Of course now I do, 20 of them, because when there's no built in, there will be packages made by the community.




Congrats, you just inherited this code and have to fix it:

    Mercury 0.378,2439.7,3.3e23,57910000,88,0.0000000001,0,false
There is no way to infer what any of the values are. They are practically magic numbers. How do you know if you swapped a pair of numbers there and what that will do to the application? You have to mentally map all those things.

It is vastly, overwhelmingly more new-dev friendly to use:

    MERCURY: Planet{
  planet:              mercury,
  Gravity:             0.378,
  RadiusKm:            2439.7,
  MassKg:              3.3e23,
  OrbitKm:             57910000,
  OrbitDays:           88,
  SurfacePressureBars: 0.0000000001,
  Moons:               0,
  Rings:               false,
 },


I’m wondering why we don’t use any type and definition-aware IDEs that could render the first line as a proper table (especially once there is a list of items of the same type involved). With headers and aligned fields. Similar to how Word would do it with inline tables.

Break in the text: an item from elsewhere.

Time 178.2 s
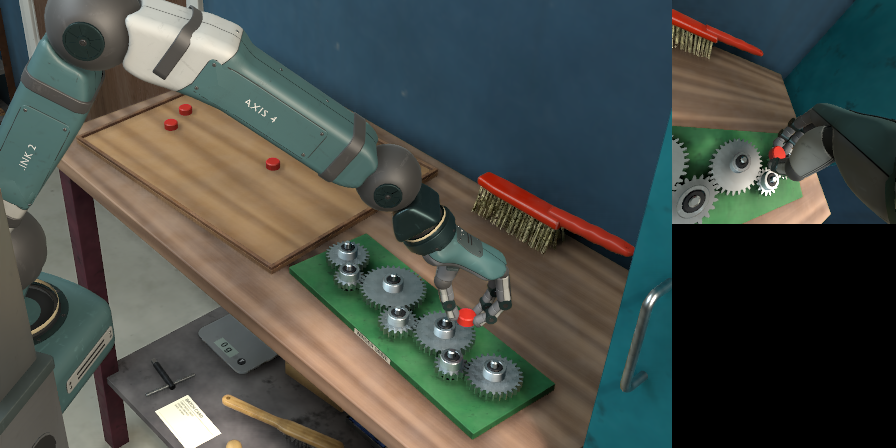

Ideally of course with a switch to change to the second, more verbose definition.


Rider (and probably all JetBrains IDEs?) have inlined parameter names and types as hints.

https://www.jetbrains.com/help/rider/Inline_Parameter_Name_H...


That would tie languages to language tools and IMO be a downgrade from having a slightly more verbose language that is independent of tooling.


Maybe this data should be stored in a CSV and edited in Google Sheets/Excel.


I've got a job for you, mine at my previous company!


the values are specified in the definition of the iota type.

``` type planet int // Gravity[float64],RadiusKm[float64],MassKg[float64],OrbitKm[float64],OrbitDays[float64],SurfacePressureBars[float64],Moons[int],Rings[bool] ```


yeah, and now, mentally count how many values you are in, don't lose count now! Why offload that to your brain where you could miscount instead of using structured data?


Because your whole argument is misconstructed. There are cases where longer code is better, but there are many cases where longer is worse too. Because the tools the language provide, on top of being more succint, make the intent more obvious.


Huh, for me its opposite, I`m ok with reading/fixing/updating few pages of code if its easy to read and easy to update.

Short code with multiple levels of abstractions, with dynamic inheritance, and with a lot of dependency inversion, etc. etc... I don't like it. I will spend a lot more time (probably) just digging into code while trying to understand it.